Au cours de la dernière décennie, Mix se démultiplie. Parallèlement à L’Hebdo, il collabore à Blick, Vibrations, Courrier international, Lire, L’Express, Siné Mensuel, Spirou... Il illustre en direct Infrarouge à la télévision. Il dessine pour l’Administration des impôts, le Centre social protestant, la Loterie romande, les manuels scolaires... Il produit jusqu’à dix dessins par jour, d’une qualité égale.
Le meilleur de son travail est rassemblé dans Gags, Regags, Le Mix et Dessins politiques (Les Cahiers dessinés). Si l’on suggère à l’ex-fer de lance de l’underground lausannois qu’il est devenu une institution, il ricane: «L’underground mène à tout à condition d’en sortir. En fait, je ne me suis jamais senti le fer de lance de quoi que ce soit. Tu es underground parce que l’underground t’engage. Si, dans les années 80, la BCV avait voulu des squelettes, je n’aurais pas été underground...»
Fidèle à L’Hebdo, il y dispose depuis 1998 d’une pleine page, quatre dessins et un strip, pour commenter l’actualité. Il truffe les pages du magazine d’illustrations, sauve par son humour de pesants dossiers sur la fiscalité ou les bilatérales. Le mardi, c’est fête lorsqu’il livre ses dessins.
En 2005, pour un grand portrait, nous avons rejoué la scène primitive: au collège de Saint-Maurice et sur le tableau noir de sa classe, sans peur ni remords, Mix a redessiné la baleine originelle. Et puis, en 2013, après un quart de siècle passé à dérider L’Hebdo humainement et graphiquement (il a même décoré les murs de la salle de conférences), Mix & Remix est parti pour le Matin-Dimanche. Le magazine n’a plus jamais été le même.
Derniers riffs
Au début de l’année, on a diagnostiqué un cancer du pancréas à Philippe Becquelin, qui souffrait de douleurs dorsales. Mix a disparu de la presse et de l’espace public. On l’a recroisé, très amaigri mais toujours rigolard, au festival BD-Fil, au Palais de Rumine où il recevait le Prix du rayonnement de la Fondation vaudoise pour la culture. A la fin de l’été, profitant d’un regain d’énergie, il ouvrait une lucarne en page 2 du Matin-Dimanche.
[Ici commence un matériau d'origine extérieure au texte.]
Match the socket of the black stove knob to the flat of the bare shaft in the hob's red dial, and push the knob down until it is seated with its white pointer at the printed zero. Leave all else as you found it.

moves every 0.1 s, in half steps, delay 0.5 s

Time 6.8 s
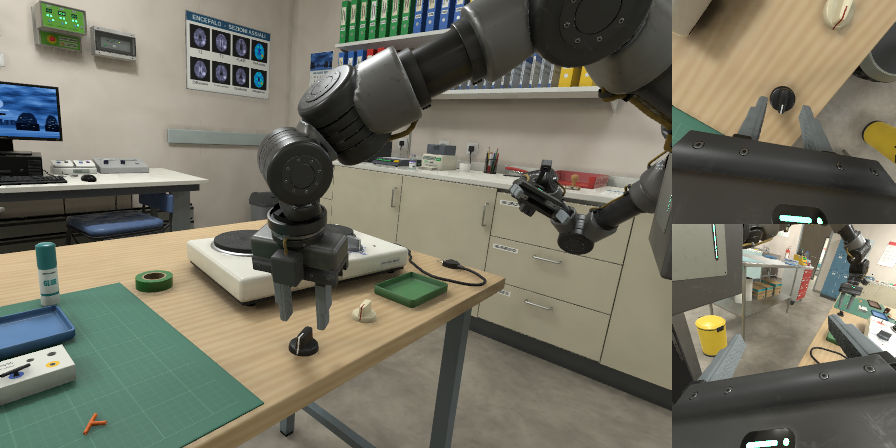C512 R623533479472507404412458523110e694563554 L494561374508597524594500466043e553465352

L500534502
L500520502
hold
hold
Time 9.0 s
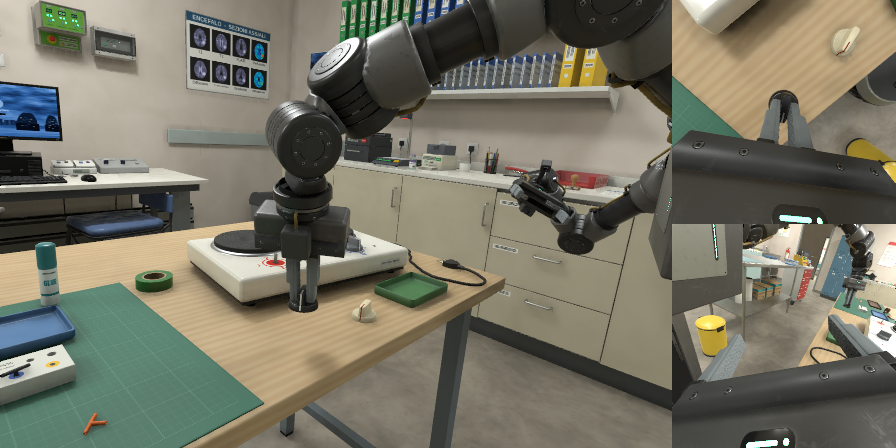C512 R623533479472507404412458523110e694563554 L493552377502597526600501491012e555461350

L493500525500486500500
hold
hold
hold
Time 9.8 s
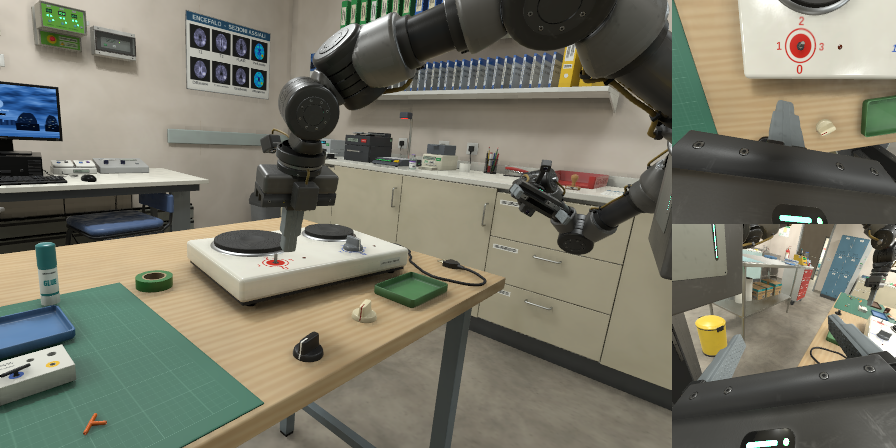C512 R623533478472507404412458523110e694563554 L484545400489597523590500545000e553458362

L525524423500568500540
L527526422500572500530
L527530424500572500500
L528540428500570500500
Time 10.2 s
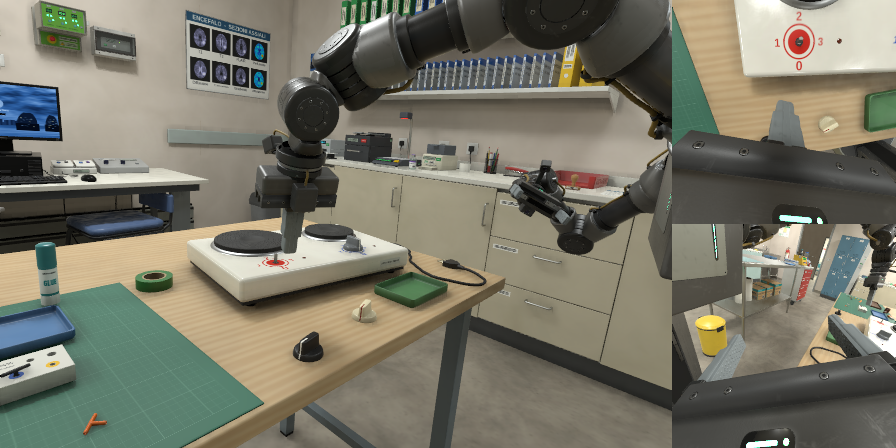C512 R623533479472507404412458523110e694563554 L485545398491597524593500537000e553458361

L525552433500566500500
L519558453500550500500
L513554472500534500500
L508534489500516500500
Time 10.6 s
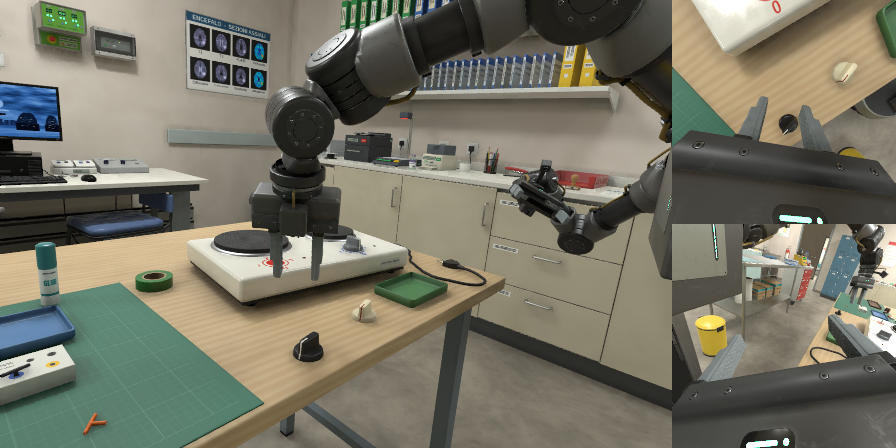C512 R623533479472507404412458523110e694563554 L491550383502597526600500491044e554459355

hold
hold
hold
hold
L’autre jour, l’Espace Richterbuxtorf, à Lausanne, vernissait Venus pour rire, exposition conjointe de Mix & Remix et de Louiza, sa fille. Le père trempe son pinceau dans l’encre la plus noire pour renouer avec le geste paléolithique de ses débuts. Il est difficile de dissocier ces œuvres puissantes de son état de santé. Par exemple Joyeuses Pâques: unies par des filaments, deux figures ovoïdes, l’une chétive et jaune, l’autre forte, rouge et en colère, semblent symboliser le lien entre l’être et la tumeur.
Pour le galeriste Gilles Richter, ces derniers traits arrachés par Mix à la nuit sont comme l’accord brutal et définitif qu’un vieux rockeur plaque sur sa guitare. La comparaison est parfaite. D’ultimes griffures, fortes comme le riff de London Calling. Trente ans de rock’n’roll dans les pognes...
La foule des grands soirs se pressait à Richterbuxtorf. Il y avait là ceux qui, au XXe siècle, faisaient L’Hebdo et la Dolce Vita, Vibrations et Good Boy, et même Philippe Geluck, passé en voisin bruxellois. Mix est arrivé plus tard. Il s’est assis au fond, souffle court. Les amis allaient le saluer comme on rend hommage à un astre qui s’éteint. La semaine suivante, Philippe Becquelin entrait à l’hôpital. Il s’est éteint le 19 décembre 2016.
La bouche d’ombre de la baleine griffée sur un tableau noir en 1961 a fini par engloutir Mix, le seul à même de rendre le sourire à l’époque. Le monde a perdu un génie, nous pleurons un ami.